Nick introduced me to Sigur Ros when we were just getting to know each other. Moments of the first few months we spent together, are punctuated by their music and so I think I’m particularly partial to them. During those days, as we sat  at Heddon watching the sky reflected in the placid water of the lake, Sigur Ros would play in our heads and I desperately hoped that time would stand still forever. Having introduced others to their music, I have known no one to have an insignificant reaction to Sigur Ros. And you will never forget that moment when the first strains of their music float into your consciousness.

An Icelandic band, Sigur Ros is comprised of jón þor (jónsi) birgisson (vocals, guitars), kjartan (kjarri) sveinsson (keyboards), orri páll dýrason (drums) and georg (goggi) holm (bass) and were formed in 1994.  At best their music defies description (and therefore I will attempt the next two paragraphs!). Sweeping, ephemeral, ethereal, unworldly and untouched much like the landscapes of their homeland, their music has progressed from ambient and conceptual to raw, dark and powerful all the while never losing the feeling of utter bliss that fans have so come to expect from their music over the course of their four albums.

I personally think that Sigur Ros’s music evokes some fantastic imagery and dreamscapes, a marriage of sound and sight and story that’s only been achieved effectively by a few others such as Japan based Mono and the US based Explosions in the Sky. The music grabs your hand, breaks out into an even smooth run and try as you might to keep up with your feet, you feel them lift off the ground and you have no choice but to give in to the soft, firm grip, flowing with it.

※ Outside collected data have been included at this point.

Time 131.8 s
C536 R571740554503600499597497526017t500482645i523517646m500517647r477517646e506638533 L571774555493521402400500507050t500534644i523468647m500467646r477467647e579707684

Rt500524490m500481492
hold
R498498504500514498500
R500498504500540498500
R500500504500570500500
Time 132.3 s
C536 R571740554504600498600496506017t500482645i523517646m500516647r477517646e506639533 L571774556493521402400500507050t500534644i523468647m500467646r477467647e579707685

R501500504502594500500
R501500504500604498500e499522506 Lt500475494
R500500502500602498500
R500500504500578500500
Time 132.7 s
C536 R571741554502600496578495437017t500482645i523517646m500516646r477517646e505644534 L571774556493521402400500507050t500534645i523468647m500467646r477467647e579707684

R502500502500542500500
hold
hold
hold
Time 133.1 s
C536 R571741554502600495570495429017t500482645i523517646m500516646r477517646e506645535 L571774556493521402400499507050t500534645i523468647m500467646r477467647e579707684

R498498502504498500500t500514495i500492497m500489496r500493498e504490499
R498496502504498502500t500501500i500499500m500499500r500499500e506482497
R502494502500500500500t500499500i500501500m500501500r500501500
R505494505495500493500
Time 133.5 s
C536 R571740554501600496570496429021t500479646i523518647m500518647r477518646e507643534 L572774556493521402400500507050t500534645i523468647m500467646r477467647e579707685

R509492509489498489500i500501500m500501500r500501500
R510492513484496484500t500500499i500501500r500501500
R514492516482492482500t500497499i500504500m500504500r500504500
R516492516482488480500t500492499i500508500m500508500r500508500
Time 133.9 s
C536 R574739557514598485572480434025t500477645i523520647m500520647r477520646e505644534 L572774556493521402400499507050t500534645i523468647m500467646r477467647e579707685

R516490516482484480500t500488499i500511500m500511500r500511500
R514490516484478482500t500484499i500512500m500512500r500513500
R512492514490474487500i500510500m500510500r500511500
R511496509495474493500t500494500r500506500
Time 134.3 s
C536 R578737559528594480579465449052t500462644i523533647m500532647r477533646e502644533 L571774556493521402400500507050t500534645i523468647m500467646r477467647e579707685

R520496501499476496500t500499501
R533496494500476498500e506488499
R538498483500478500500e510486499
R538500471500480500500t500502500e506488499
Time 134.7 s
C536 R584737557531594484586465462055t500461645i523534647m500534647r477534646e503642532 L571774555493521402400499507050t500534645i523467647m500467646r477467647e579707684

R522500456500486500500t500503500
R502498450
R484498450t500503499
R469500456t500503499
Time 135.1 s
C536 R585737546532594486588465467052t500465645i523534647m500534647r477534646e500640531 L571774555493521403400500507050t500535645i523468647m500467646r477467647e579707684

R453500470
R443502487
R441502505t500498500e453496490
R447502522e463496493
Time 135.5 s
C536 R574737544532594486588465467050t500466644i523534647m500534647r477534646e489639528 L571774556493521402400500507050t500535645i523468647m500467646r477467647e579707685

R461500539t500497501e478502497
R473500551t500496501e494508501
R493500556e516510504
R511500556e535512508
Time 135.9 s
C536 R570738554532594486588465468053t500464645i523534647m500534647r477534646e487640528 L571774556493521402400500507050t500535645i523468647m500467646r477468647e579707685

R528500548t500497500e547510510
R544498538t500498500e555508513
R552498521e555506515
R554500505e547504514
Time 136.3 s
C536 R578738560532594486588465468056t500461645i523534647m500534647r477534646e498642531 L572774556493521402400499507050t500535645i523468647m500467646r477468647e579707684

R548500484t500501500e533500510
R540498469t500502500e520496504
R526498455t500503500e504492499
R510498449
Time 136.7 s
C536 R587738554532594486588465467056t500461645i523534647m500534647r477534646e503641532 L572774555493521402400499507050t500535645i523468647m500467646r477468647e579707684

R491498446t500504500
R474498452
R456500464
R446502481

I’m not one of those people who seems to have head phones growing out of her ears. Even while running, the sound of the treadmills groaning and screeching seems to me more rhythmic and comforting than actual music.  So, to me, the impact of  Sigur Ros is over whelming, emotional, visceral and inspiring.

And as if it’s not enough that their music is mind bending, they go and make this video for “Svefn-g-englar” from their second album “Agætis byrjun.” (The people in the video are all members of Perlan theatre group, an Icelandic group of downs syndrome actors)

I don’t make bold claims enough I am told, but I have no qualms about the fact that once you’ve heard Sigur Ros, life will never be the same again.

So welcome to the rest of your life.